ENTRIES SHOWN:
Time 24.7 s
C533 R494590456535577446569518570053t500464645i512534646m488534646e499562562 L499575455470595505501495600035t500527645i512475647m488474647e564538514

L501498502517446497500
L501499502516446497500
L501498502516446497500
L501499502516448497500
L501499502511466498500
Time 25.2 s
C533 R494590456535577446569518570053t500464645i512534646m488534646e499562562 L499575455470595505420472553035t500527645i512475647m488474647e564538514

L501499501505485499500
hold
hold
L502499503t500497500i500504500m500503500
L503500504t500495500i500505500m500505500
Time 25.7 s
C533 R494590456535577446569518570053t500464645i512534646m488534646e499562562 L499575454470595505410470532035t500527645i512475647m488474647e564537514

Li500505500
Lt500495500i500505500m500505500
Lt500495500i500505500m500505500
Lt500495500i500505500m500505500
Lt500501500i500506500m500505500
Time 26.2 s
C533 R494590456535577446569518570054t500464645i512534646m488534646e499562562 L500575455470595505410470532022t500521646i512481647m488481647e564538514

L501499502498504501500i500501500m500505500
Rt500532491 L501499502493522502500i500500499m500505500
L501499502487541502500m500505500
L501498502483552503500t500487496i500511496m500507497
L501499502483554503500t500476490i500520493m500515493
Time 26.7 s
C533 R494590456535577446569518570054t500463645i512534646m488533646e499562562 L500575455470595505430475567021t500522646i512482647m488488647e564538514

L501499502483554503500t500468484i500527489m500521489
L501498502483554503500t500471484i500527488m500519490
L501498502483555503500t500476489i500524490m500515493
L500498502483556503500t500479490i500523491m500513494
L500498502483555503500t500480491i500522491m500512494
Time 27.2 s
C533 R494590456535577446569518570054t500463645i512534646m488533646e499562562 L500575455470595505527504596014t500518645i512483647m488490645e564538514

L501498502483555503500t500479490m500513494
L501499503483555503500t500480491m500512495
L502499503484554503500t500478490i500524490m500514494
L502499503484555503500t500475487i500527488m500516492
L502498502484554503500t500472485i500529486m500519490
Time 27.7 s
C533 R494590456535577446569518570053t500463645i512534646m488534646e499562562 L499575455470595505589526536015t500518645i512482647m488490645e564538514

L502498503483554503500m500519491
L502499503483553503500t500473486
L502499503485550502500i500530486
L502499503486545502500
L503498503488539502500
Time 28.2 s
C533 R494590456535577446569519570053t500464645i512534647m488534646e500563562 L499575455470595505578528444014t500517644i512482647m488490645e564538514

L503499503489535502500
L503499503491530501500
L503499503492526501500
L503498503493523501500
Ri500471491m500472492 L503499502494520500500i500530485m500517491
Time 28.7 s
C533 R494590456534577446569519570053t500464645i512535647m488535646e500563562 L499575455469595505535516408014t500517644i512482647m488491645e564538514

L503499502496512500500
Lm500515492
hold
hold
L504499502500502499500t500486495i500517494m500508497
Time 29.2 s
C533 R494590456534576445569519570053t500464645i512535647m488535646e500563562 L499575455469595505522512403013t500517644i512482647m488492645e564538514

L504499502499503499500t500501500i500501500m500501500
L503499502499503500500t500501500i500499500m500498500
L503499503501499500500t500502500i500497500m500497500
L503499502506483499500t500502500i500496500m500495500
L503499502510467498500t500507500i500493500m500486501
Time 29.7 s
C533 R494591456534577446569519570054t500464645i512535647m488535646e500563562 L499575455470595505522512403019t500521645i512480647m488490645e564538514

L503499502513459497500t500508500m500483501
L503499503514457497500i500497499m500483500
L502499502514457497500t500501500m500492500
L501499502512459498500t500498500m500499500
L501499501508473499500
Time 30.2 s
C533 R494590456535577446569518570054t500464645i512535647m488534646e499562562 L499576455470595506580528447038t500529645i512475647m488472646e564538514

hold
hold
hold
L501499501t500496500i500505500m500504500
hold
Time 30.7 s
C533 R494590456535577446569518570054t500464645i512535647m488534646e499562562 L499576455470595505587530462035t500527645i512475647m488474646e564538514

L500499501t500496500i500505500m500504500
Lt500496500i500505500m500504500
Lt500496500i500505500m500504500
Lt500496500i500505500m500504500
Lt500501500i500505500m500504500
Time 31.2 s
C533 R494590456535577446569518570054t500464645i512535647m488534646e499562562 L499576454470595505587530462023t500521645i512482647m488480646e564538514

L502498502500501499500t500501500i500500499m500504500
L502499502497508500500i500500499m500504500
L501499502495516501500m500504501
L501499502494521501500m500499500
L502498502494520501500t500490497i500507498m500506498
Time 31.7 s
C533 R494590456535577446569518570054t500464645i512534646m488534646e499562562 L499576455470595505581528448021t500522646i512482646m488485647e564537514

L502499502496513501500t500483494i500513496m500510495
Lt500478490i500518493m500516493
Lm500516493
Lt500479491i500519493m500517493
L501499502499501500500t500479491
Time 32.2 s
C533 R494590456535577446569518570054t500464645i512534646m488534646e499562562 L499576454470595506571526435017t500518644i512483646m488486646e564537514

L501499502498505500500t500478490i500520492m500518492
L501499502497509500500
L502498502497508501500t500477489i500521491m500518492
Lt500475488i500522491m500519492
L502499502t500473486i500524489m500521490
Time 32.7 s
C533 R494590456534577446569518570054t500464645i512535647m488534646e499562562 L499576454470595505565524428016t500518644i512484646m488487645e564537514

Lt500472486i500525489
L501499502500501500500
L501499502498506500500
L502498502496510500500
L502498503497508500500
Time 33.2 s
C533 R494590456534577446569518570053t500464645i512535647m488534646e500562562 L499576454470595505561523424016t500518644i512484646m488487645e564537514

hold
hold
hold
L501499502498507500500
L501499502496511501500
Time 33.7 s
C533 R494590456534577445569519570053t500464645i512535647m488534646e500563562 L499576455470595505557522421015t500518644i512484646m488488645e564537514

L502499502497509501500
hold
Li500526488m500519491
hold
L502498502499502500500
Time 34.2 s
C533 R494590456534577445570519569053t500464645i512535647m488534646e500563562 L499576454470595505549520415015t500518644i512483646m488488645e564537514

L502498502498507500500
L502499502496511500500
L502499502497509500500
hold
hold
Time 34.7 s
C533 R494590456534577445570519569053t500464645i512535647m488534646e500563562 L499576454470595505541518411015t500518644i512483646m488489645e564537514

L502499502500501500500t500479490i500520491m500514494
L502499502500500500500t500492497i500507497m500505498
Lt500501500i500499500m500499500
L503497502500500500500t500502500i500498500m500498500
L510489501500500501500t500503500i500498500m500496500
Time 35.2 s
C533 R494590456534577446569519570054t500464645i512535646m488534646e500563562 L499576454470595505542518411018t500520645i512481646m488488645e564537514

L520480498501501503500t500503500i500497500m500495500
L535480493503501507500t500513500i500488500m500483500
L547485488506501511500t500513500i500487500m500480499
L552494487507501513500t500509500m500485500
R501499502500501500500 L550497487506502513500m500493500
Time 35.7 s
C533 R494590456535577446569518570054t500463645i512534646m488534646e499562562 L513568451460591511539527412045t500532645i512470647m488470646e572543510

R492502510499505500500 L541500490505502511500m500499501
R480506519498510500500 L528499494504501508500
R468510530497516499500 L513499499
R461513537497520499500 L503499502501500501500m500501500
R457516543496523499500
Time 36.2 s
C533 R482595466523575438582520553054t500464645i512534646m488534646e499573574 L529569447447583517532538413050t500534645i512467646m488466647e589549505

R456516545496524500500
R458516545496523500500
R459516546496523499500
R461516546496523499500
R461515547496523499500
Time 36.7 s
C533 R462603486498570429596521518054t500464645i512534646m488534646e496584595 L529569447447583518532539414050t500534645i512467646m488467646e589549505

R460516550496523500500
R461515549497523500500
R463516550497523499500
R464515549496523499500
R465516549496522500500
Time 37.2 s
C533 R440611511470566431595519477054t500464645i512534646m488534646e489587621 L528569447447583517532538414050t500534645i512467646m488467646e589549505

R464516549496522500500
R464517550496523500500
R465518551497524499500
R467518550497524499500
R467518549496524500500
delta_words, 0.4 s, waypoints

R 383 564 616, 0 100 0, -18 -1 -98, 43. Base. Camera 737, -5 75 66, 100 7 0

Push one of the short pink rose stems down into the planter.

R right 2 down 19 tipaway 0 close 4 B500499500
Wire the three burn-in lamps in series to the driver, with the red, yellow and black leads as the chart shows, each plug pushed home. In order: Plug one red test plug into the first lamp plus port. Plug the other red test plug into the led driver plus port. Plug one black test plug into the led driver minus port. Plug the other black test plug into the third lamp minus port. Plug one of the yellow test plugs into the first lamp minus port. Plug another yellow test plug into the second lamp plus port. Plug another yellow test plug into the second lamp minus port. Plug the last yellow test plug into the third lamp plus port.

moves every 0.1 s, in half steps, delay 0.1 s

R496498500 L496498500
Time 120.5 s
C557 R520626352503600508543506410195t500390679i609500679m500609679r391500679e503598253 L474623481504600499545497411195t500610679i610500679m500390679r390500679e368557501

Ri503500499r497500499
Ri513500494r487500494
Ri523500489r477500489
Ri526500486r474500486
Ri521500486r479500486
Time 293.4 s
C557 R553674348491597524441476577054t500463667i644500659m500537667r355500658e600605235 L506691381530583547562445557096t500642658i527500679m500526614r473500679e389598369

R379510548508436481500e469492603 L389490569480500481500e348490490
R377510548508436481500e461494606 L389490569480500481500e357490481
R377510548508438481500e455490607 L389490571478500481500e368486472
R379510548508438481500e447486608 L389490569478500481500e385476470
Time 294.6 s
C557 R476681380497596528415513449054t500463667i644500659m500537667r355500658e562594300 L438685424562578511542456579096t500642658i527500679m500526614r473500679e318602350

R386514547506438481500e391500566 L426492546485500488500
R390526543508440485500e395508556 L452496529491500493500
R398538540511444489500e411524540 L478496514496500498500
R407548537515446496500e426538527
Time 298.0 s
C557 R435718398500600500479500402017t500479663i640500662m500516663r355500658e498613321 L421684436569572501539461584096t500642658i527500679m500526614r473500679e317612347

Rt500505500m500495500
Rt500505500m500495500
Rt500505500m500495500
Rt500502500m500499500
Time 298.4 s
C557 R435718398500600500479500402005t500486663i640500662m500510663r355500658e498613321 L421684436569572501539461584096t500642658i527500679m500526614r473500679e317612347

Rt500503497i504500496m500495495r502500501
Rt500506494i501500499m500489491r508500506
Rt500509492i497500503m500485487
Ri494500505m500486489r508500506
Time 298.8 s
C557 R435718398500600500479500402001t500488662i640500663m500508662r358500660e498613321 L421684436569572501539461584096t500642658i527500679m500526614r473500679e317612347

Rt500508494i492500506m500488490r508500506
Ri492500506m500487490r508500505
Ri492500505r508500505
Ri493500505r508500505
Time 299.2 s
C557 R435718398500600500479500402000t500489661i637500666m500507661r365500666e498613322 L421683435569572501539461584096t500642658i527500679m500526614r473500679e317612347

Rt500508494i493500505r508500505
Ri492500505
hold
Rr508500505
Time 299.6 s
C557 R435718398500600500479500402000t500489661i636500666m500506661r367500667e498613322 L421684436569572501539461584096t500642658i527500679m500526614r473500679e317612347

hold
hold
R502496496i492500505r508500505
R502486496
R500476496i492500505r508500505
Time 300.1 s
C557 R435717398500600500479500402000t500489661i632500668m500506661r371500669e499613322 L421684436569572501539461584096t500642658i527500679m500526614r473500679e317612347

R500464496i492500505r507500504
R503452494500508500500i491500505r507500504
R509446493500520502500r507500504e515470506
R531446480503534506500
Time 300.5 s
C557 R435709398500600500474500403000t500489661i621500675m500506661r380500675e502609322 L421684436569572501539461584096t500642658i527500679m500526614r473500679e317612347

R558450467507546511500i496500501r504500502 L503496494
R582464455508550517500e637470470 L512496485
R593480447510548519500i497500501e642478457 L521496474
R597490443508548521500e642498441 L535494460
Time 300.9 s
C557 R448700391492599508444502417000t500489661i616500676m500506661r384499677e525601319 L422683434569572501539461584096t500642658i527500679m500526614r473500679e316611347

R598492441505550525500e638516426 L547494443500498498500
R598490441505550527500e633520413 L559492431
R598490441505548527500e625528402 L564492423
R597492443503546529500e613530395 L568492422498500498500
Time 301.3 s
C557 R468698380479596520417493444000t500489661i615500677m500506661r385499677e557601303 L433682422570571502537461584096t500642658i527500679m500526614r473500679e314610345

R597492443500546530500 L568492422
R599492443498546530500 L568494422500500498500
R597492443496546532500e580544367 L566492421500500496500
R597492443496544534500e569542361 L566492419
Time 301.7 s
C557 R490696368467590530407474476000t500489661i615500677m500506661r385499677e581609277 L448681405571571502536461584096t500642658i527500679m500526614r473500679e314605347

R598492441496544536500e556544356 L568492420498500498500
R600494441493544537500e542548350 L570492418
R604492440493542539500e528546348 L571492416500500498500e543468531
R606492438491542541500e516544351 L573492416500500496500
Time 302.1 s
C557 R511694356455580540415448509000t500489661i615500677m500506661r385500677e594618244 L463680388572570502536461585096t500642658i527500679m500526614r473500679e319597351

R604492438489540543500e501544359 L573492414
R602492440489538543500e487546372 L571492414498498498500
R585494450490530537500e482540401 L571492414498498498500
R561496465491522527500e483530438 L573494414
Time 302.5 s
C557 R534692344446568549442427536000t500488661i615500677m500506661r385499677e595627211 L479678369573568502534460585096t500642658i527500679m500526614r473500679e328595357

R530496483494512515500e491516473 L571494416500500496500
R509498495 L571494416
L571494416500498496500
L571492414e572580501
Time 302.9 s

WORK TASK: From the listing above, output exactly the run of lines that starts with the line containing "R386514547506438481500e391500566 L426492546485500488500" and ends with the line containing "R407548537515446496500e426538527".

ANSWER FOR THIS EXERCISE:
R386514547506438481500e391500566 L426492546485500488500
R390526543508440485500e395508556 L452496529491500493500
R398538540511444489500e411524540 L478496514496500498500
R407548537515446496500e426538527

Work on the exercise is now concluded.